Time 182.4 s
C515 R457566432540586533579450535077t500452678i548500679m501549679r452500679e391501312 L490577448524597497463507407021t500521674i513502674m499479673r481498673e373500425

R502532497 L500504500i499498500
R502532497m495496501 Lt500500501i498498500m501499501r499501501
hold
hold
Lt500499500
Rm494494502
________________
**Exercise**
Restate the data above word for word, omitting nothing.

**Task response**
Time 182.4 s
C515 R457566432540586533579450535077t500452678i548500679m501549679r452500679e391501312 L490577448524597497463507407021t500521674i513502674m499479673r481498673e373500425

R502532497 L500504500i499498500
R502532497m495496501 Lt500500501i498498500m501499501r499501501
hold
hold
Lt500499500
Rm494494502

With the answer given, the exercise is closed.